3. Aegislash is a DLC character who operates on a unique stance system. In Sword Stance, Aegislash can enhance his attack stats and land powerful close-range combos. Likewise, in Shield Stance he can buff his defense and keep his opponent away with ranged attacks and the King’s Shield parry. This stance system can be tricky since it prevents him from using his normal block, but it also makes Aegislash one of the best characters in the game.

4. Gengar is one of the most miserably tricky characters in the game, with the ability to warp around the stage and bait his opponents into whiffing. His gameplan mainly revolves around confirming loops and combos that build his meter, including via his Hypnosis command grab.

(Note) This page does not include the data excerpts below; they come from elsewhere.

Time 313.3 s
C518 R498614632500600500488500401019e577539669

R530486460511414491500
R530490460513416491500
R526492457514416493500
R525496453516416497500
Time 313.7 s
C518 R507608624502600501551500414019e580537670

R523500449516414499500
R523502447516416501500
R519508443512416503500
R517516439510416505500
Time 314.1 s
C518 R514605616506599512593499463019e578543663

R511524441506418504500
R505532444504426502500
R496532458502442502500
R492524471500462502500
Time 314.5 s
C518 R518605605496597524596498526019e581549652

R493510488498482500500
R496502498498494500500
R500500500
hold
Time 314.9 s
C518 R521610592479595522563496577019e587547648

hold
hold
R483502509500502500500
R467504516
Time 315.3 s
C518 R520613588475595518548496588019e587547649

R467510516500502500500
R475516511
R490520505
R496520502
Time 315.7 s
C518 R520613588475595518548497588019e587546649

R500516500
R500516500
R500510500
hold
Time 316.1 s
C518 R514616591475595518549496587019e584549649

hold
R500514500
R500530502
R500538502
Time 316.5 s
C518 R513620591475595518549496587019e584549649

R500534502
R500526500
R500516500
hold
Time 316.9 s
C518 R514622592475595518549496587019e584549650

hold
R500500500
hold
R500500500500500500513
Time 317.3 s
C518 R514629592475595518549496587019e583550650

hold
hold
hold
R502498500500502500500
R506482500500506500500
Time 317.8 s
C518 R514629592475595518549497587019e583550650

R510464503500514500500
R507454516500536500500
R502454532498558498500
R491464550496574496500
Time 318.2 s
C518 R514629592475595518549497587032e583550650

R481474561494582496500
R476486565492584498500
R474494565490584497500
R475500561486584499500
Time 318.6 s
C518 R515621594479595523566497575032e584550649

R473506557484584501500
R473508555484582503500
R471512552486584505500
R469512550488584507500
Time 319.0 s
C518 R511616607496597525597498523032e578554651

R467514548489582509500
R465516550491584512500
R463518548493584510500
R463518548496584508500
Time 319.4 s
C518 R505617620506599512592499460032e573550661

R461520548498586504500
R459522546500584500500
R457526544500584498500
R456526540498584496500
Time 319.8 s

Mega Gengar is one of the most powerful Burst modes in the game, and is functionally a completely different character.

5. Shadow Mewtwo is a partial moveset clone of Mewtwo with the lowest health bar in the game. Like Blaziken, some of his moves spend health when used, but he builds meter exceptionally fast and his Burst is also one of the strongest in the game. Shadow Mewtwo is fragile, but his diverse moveset makes him a threat at any range.

So the real question after breaking down all this info is, who do you want to main? In general, you can pick whoever you want on the roster. The Standard Pokémon are all very good to start with and will carry you far, but that doesn’t mean you shouldn’t try out any of the other characters in time. The Speed and Technical characters are probably the hardest archetypes to master, but they’re not off limits. Out of all of the cast in particular, I would say that Gengar and Croagunk’s optimizations make them very difficult to begin learning, and Garchomp’s Running Stance being very input-heavy also makes him hard for beginners to get the hang of. The tier list in this game is fairly malleable, and even the low tiers can hang with the top tiers. If you absolutely need to know who the ‘best’ and ‘worst’ characters in the game are, I would say that Mewtwo, Shadow Mewtwo, Aegislash, and Sceptile are the clear top-tiers, and that Croagunk, Empoleon, and Blastoise are the clear bottom-tiers.

All in all, this list only serves as a basic description of how each character plays and functions, in order to help you decide which character you should pick at a glance. More in-depth character guides will probably come in the future, but the rule when playing any fighting game is to play who you like and who feels best in your hands. The next guide will be on the various Support Pokémon in the game and how to decide what to pick!